Merrily We Roll Along
Merrily We Roll Along is a Musical with a book by George Furth and lyrics and music by Stephen Sondheim. It is based on the 1934 play of the same name by George S. Kaufman and Moss Hart. Furth and Sondheim retained the basic structure and overall tone of the play but updated it to encompass the period from 1957 to 1976. The plot focuses on Franklin Shepard, who, in 1976, is a one-time composer of Broadway musicals who has become a highly successful but cynical and jaded film producer who has lost his friends, Charley Kringas (also long-time collaborator) and Mary Flynn. Like the play, the musical moves backwards in time showing how Frank has become the man he is today. The musical closed on Broadway after only 16 performances in 1981 and marked the end of the Harold Prince-Sondheim collaborations until Bounce in 2003.
- The Ace: Deconstructed with Frank, especially in "Rich and Happy"/"That Frank" in the new version
- All Musicals Are Adaptations
- Back to Front
- Dark Reprise: Inverted. Since it moves backward chronologically, songs are reprised first, and then used in full during earlier, happier times.
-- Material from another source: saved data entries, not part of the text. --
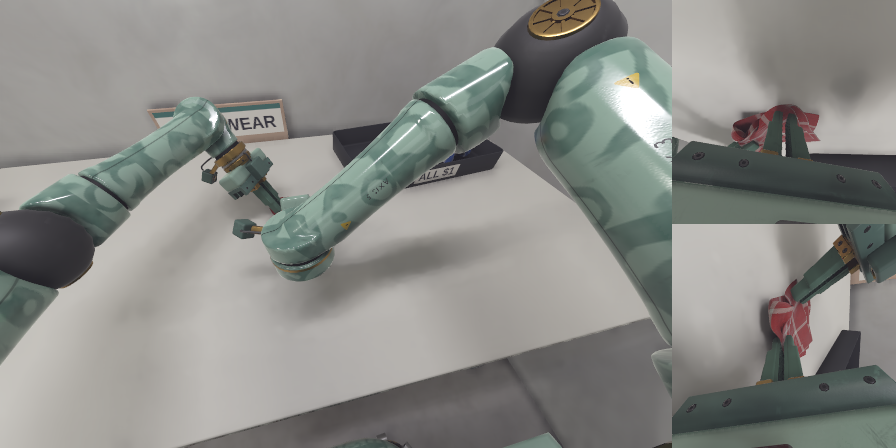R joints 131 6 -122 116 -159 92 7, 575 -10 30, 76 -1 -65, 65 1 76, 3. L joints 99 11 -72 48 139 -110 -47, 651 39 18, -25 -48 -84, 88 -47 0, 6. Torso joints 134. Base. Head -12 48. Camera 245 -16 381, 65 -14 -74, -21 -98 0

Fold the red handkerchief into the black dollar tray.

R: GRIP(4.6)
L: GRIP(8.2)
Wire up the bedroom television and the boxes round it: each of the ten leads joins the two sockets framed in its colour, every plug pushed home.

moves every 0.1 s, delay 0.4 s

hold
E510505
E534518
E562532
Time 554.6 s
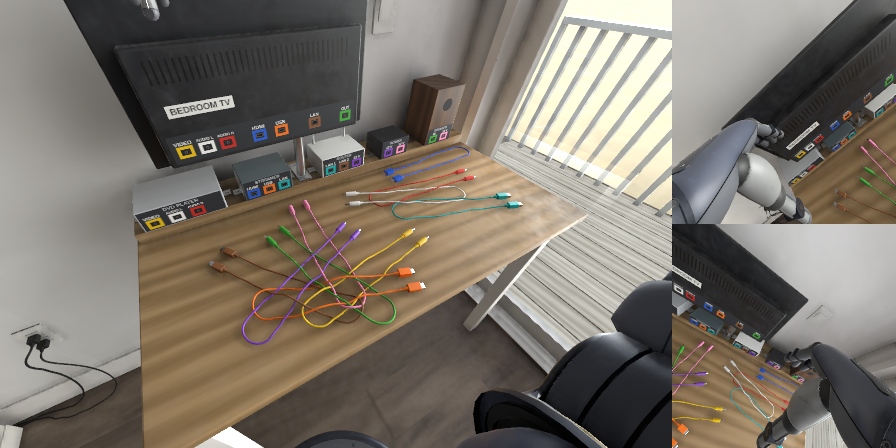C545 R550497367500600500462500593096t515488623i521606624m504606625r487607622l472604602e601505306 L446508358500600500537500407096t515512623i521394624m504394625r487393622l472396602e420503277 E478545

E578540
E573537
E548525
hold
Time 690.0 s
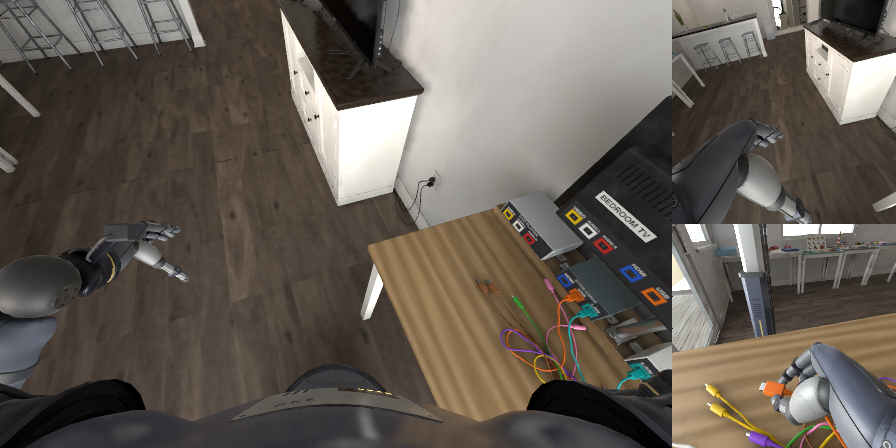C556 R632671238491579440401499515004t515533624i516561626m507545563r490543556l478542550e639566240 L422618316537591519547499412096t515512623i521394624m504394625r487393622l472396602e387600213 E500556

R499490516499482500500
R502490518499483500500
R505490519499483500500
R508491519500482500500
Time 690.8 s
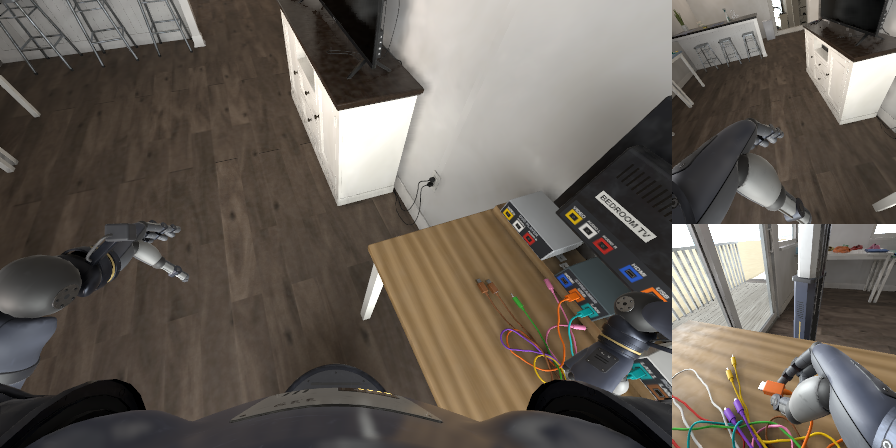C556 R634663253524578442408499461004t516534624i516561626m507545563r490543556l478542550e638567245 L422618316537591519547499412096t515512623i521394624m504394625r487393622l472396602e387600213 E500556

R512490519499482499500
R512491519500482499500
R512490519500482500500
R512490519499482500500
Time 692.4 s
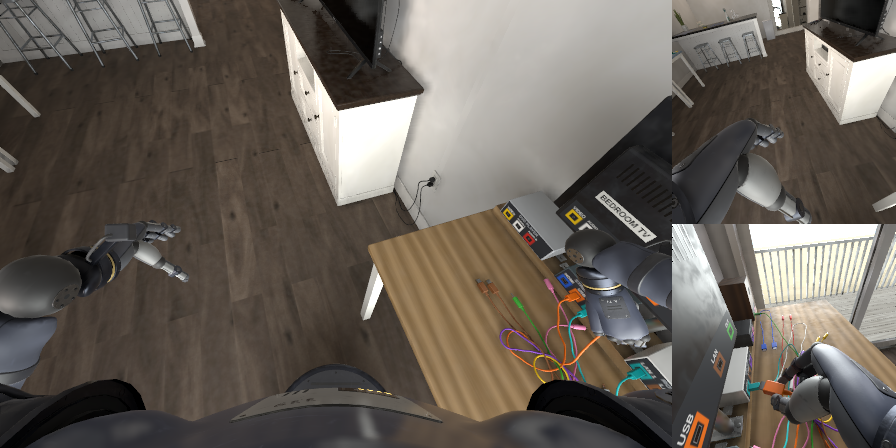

- Deadpan Snarker: Mary, especially early on.
- Dramatic Irony: A corollary of the Back to Front structure - when the audience sees the characters' relationships developing or at a turning point they've already seen them go wrong. Especially strong and poignant during "Our Time", an inspring and optimistic song in the last (or first) scene when Frank and Charley meet Mary for the first time and they reflect on how their generation will change the world.
- Engaging Conversation: Subverted--in the final scene (first chronologically), Mary compliments Frank's music, compelling him to say "I've just met the girl I'm going to marry". He never does, however.
- Freudian Trio:
- Frank: Id
- Mary: Ego
- Charley: Superego
- Hey, It's That Guy! / Hey, It's That Voice!: The original production featured a pre-Seinfeld Jason Alexander as Joe.
- Hollywood Tone Deaf: The auditioning girl in "Opening Doors." "Sopranos with voices like bees" indeed.
- Lady Drunk: Mary, by the end/beginning.
- Left It In: Frank shows off a new song he's working on, and after the line "They're always popping their cork", he mutters, "I'll fix that line". He never gets a chance to, because they get a booking and the show with the song in it goes up too quickly.
- Oblivious to Love: Frank to Mary, even throughout twenty years and two disastrous marriages.
- Opening Chorus
- Take That, Critics!: Played with when Joe makes the same criticisms of Frank's work that many have made of Sondheim's work.
- Trade Your Passion for Glory
- "The Villain Sucks" Song: "Franklin Shepard Inc."
- With Friends Like These...: What the relationship between the three friends eventually degrades into.